Effectively, State procurement litigation is big boy business and has no room for those that are not cash rich.
Such prohibitive costs infringe upon the right to access justice.
For the Administrative Court to be the adjudicating body of first instance in this kind of litigation is clearly ill-advised.
The Administrative Court is mostly a court of appeal for quasi-judicial bodies or bodies that would have acted in a quasi-judicial role.
The way in which the State Procurement Board makes decisions is not quasi-judicial at all.
The SPB ensures all bidders meet tender requirements in a check-list fashion. It concerns itself with commercial requirements.
When it comes to technical compliance this is mostly done by the procuring entities who establish a committee to deal with such matters.
Any queries regarding technicalities are handled by this team.
Further, the manner in which they decide who wins the tender is not quasi-judicial at all.
There is, therefore, need for a quasi-judcial body to first entertain appeals in the strict sense of factual issues before an aggrieved party approaches a court. This body will act as the body of first instance in entertaining all complaints against procuring entities.
It must also be noted that in the procurement process there are a number of issues that may arise which do not necessarily need the intervention of a court of law.
For instance, one may be aggrieved that a tender has been denied because it is alleged that it was late when in actual fact officers of the SPB failed to formally stamp it and acknowledge that it was received well within time.
This should be an issue that need not be litigated; but with the current law, any decision of the SPB with which one is aggrieved by has to addressed to the Administrative Court.
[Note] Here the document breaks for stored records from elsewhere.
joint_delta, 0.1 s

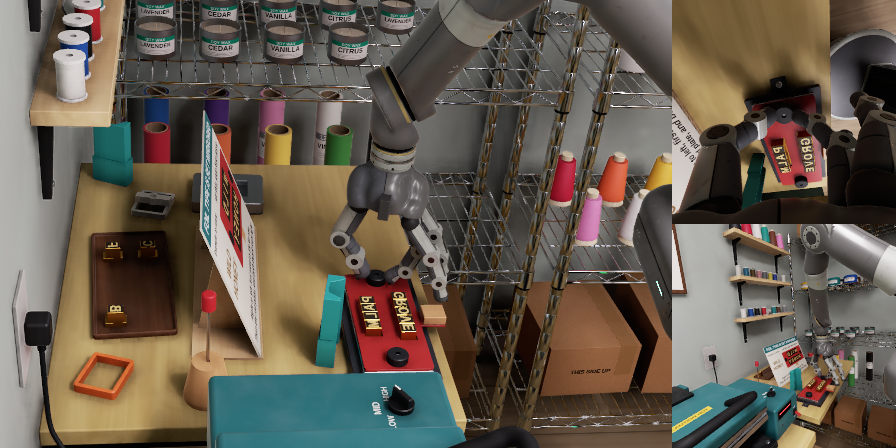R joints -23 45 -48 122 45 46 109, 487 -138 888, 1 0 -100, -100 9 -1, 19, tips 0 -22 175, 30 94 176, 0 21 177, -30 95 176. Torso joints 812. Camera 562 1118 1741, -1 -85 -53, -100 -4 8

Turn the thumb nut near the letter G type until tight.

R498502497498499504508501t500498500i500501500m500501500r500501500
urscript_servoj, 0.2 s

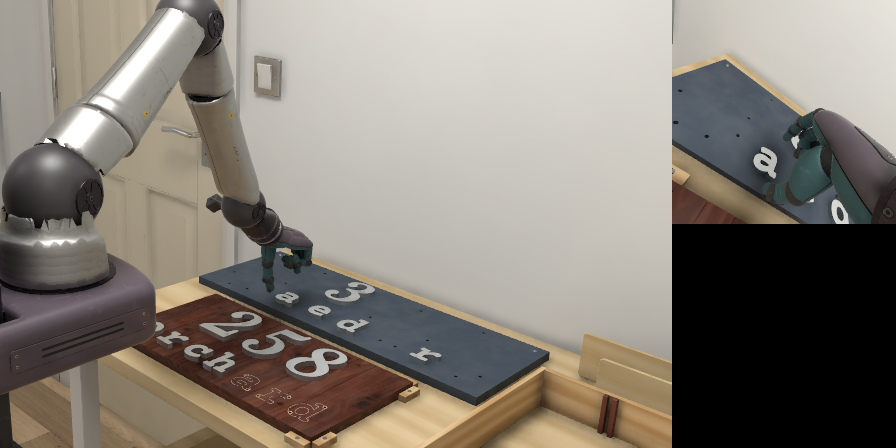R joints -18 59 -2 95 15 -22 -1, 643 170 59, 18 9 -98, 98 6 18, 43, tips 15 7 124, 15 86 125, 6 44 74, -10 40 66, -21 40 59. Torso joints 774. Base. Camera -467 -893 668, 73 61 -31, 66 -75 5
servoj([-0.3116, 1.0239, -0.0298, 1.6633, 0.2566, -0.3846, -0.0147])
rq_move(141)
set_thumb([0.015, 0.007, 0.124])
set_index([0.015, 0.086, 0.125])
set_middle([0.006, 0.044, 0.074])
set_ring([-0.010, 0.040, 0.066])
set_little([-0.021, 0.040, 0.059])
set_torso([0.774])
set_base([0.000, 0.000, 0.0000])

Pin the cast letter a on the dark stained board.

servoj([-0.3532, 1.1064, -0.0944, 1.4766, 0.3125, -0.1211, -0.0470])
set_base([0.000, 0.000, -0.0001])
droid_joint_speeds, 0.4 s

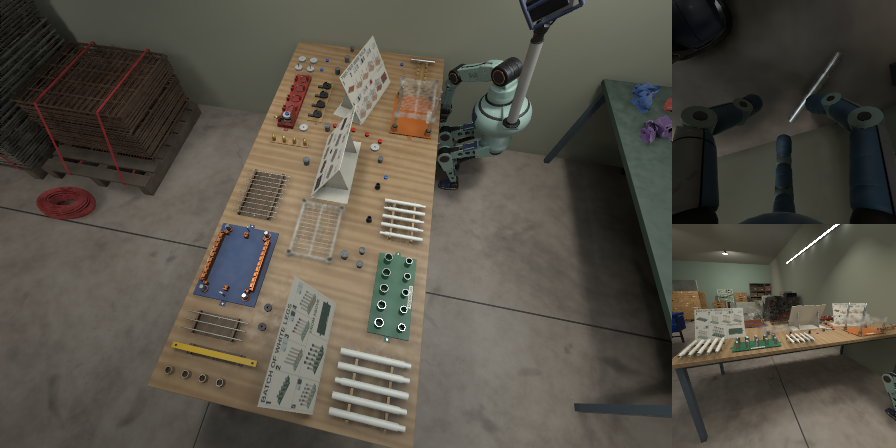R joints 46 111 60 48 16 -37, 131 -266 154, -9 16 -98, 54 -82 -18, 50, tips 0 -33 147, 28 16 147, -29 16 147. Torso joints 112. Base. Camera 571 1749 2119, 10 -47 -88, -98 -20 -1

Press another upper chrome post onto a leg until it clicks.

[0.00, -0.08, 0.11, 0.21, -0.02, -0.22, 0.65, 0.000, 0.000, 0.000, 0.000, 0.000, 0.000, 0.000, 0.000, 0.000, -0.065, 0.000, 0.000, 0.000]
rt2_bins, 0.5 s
The South African Competition Commision is an administrative body that makes decisions like our SPB.
Those aggrieved by its decisions appeal to the Competition Commission Tribunal. This is a specialist court that deals with issues emanating from the commission.
Appeals from the Tribunal lie to the Competition Appeal Court.
Dispute ajudicators in public procurement need to be specialists. The Administrative Court’s current set-up is a far cry as to what is required both in terms of the constitution and the model law as an effective institution for settlement of public procurement disputes.
An analysis of judgments emanating from the court over the past four years reveals a dearth of local legal authorities and international jurisprudence relied upon in decision-making processes.
The short judgments, which are not reported in any of our local law reports including Internet law reporting, do not show a clear understanding of procurement processes, legislation and international law upon which the legislation hinges on.
One will not find a single case which quotes foreign case law.
It would seem reliance is placed entirely on the wisdom of the presiding officer and assessors as is done in traditional-customary legal systems.
At the end of the day, while there can be little doubt that new legislation will be crafted in terms of UN General Assembly Resolution 66/95 of December 9, 2011, without a proper localisation of the law the current adjudication problems are likely to remain.
Lawmakers either need to remove public procurement disputes from the realm of the Administrative Court or alternatively ensure that the court is constituted by individuals capacitated to properly adjudicate complexities emanating from the contentions of high value litigation involved in public procurement disputes.
◆ Tazorora Musarurwa, LLB (Fort Hare) and LLM (Pretoria), is the managing partner at a leading law firm in Harare. He writes in his personal capacity.